Las capas superiores de la burguesía, atemorizadas por la revolución, apoyaron a los nobles contrarrevolucionarios. El zarismo confiaba en encontrar la ayuda y el apoyo de los elementos contrarrevolucionarios de la burguesía y de los terratenientes.

La ley electoral del 3 (16) de junio de 1907 es un ejemplo de falsificación desvergonzada. He aquí algunos datos que caracterizan esta ley:
La población está dividida en «curias»: terratenientes, habitantes urbanos de primera y segunda categoría, campesinos, cosacos, obreros. Los electores, elegidos por separado por curias (a veces
no de manera directa, sino a través de delegados), son agrupados por el gobierno en asambleas electorales de gubernia, ¡y estas últimas eligen a los diputados a la Duma!

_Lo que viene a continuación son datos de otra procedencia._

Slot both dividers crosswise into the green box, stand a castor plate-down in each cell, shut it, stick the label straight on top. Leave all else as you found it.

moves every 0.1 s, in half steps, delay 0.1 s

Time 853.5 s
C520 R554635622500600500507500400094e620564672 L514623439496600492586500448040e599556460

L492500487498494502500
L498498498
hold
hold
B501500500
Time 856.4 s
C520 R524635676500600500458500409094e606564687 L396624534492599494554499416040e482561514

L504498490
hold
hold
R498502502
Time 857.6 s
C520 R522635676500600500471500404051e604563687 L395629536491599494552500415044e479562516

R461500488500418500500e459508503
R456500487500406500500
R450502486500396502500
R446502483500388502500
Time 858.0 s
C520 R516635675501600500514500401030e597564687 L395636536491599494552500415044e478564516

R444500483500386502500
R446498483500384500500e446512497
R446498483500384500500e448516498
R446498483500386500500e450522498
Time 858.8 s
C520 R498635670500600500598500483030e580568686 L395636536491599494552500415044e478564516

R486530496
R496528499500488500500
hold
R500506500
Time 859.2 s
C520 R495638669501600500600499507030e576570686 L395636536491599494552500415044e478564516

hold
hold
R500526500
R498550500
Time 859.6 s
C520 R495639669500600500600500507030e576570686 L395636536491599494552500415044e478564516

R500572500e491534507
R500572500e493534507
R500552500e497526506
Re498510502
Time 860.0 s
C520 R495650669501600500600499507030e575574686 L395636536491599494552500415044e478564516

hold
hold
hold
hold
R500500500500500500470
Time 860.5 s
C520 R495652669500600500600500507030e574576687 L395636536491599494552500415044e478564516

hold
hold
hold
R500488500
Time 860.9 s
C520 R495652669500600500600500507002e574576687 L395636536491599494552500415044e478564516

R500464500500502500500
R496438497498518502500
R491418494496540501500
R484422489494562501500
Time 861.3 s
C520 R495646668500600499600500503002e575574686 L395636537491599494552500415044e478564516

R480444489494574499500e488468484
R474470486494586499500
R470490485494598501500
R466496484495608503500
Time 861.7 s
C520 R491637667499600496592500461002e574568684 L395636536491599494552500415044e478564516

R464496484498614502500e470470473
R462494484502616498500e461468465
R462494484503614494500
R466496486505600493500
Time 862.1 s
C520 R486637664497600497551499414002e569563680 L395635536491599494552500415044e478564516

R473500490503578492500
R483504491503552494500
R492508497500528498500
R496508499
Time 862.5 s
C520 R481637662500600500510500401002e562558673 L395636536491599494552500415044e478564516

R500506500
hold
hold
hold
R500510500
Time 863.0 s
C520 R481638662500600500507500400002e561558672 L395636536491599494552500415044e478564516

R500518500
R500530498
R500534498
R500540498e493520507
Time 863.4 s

La ley distribuye el número de electores de tal manera que, de antemano, la mayoría en las
asambleas electorales la obtienen en 28 gubernias (de 50) solo los terratenientes, y en otras,
los electores de la primera curia urbana (los grandes capitalistas).

El panorama general es el siguiente: 200 000 nobles envían a las asambleas electorales de 53
gubernias 2 594 electores, es decir, el 49,4% del total de electores; 1/2 millón o alrededor de esa cifra de capitalistas de la primera curia urbana disponen de 788 electores (15%); alrededor de 8 millones de habitantes urbanos de la segunda curia urbana envían 590 electores (11,2%); cerca de 70 millones de campesinos y cosacos disponen de 1 168 electores (22,2%) y alrededor de 12 millones de obreros, de 112 electores (2,1%).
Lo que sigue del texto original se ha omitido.